На протяжении войны город наполняли фантомы, а я был молод. Теперь-то все вошло в норму. Тени падают только там и тогда, где и когда их ждут. И мне сказали, что, поскольку я так стар и знаменит, мне нужно записать свои воспоминания о Великой Войне, ведь я в конечном счете все помню. И вот, стало быть, должен я собрать воедино запутанную пряжу пережитого и расположить ее в том порядке, в каком все происходило на самом деле, начиная с самого начала. Я должен распутать сложную вязь своей жизни и вытянуть из этой путаницы единственную подлинную нить моей личности, некогда молодого человека, коему случилось стать героем, а затем и состариться. Первым делом разрешите представиться.
Меня зовут Дезидерио.
Я жил в городе, когда наш противник, дьявольский д-р Хоффман, наполнил его, чтобы свести нас всех с ума, фантомами. Ничто в городе не было тем, чем казалось, абсолютно ничто! И все потому, что д-р Хоффман развернул массированное наступление против, знаете ли, самого человеческого разума. И ничуть не меньше. О, ставки в той войне были чрезвычайно высоки — выше, чем я подозревал, ибо я был молод и насмешлив — и не слишком жаловал гуманистические идеи, хотя позже, когда я стал героем, мне поведали, как я спас человечество.

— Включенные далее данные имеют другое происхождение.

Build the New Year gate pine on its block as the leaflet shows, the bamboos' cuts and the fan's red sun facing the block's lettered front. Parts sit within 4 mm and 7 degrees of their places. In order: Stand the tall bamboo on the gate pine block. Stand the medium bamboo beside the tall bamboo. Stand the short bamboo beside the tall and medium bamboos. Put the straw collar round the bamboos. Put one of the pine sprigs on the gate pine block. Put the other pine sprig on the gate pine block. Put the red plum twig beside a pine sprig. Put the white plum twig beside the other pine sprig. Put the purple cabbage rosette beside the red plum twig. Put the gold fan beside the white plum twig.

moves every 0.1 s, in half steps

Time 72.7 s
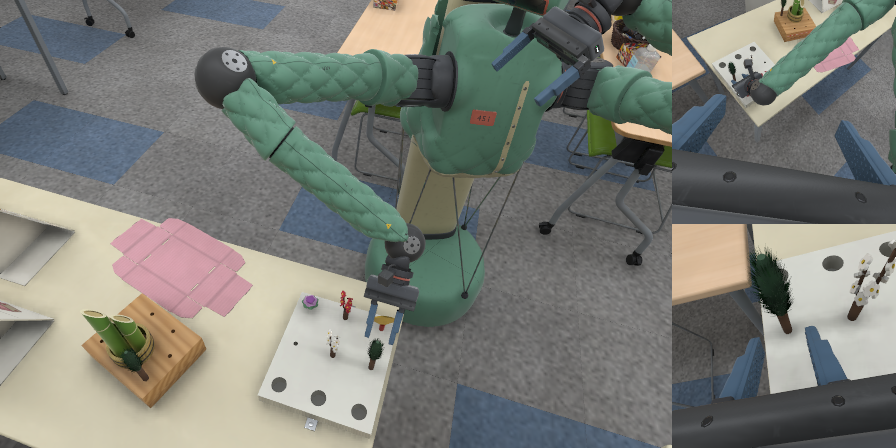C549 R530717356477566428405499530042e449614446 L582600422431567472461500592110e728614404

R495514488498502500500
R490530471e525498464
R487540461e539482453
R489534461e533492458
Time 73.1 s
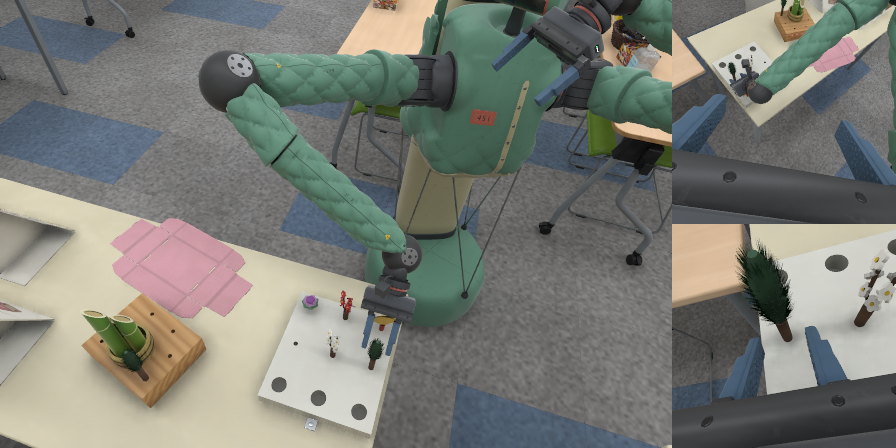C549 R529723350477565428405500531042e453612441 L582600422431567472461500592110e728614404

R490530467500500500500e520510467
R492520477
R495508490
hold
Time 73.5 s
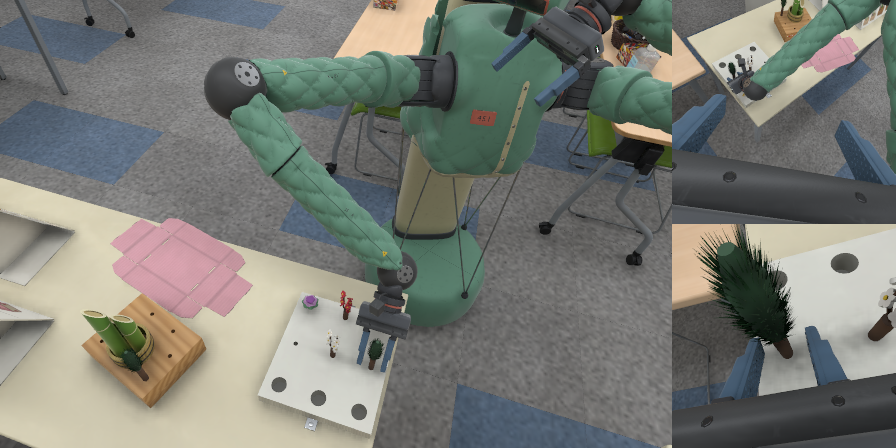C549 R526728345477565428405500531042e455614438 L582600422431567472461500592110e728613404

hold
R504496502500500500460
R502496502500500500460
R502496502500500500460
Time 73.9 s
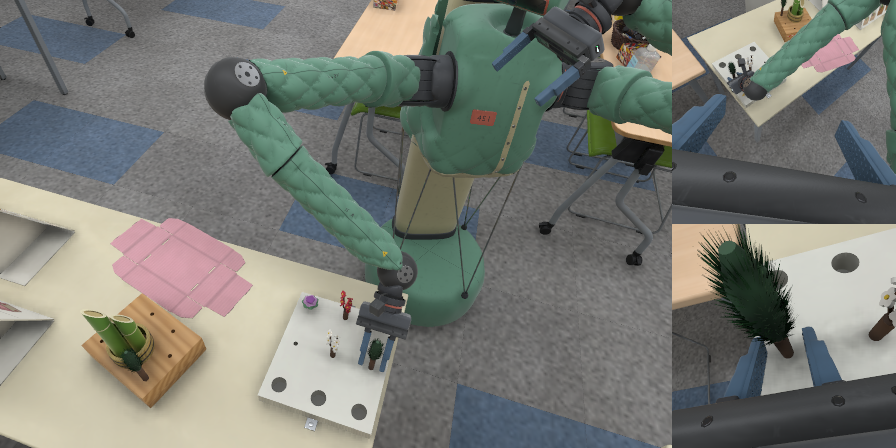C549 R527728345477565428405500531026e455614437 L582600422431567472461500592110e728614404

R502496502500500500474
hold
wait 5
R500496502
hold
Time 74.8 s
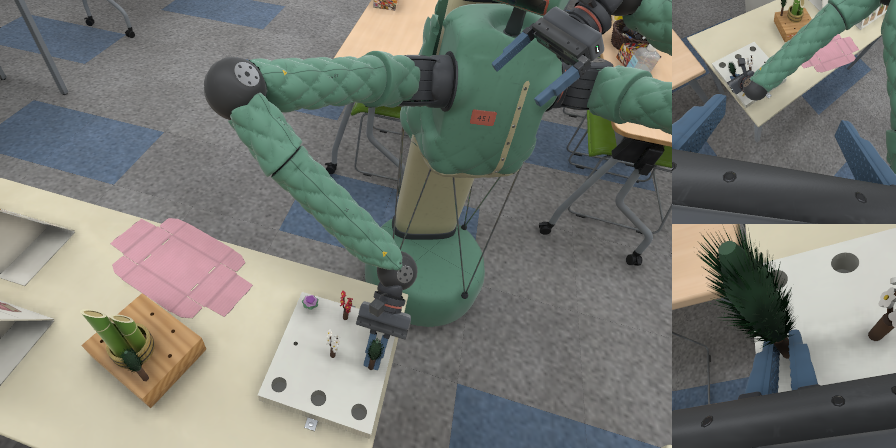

Но когда я был молод, я не хотел быть героем. И когда я жил в этом сбитом с панталыку городе — в первые дни войны, — сама жизнь превратилась в сложный лабиринт, ведь все, что с некоторой вероятностью могло существовать, так и поступало. И такое засилье сложности — столь изобильной сложности, что ее вряд ли можно передать языком, — да, вся эта сложность… она мне просто надоела.
В ту взбудораженную и динамичную эпоху, во времена воплощения желаний, у меня самого было одно-единственное желание. А именно, чтобы все это прекратилось.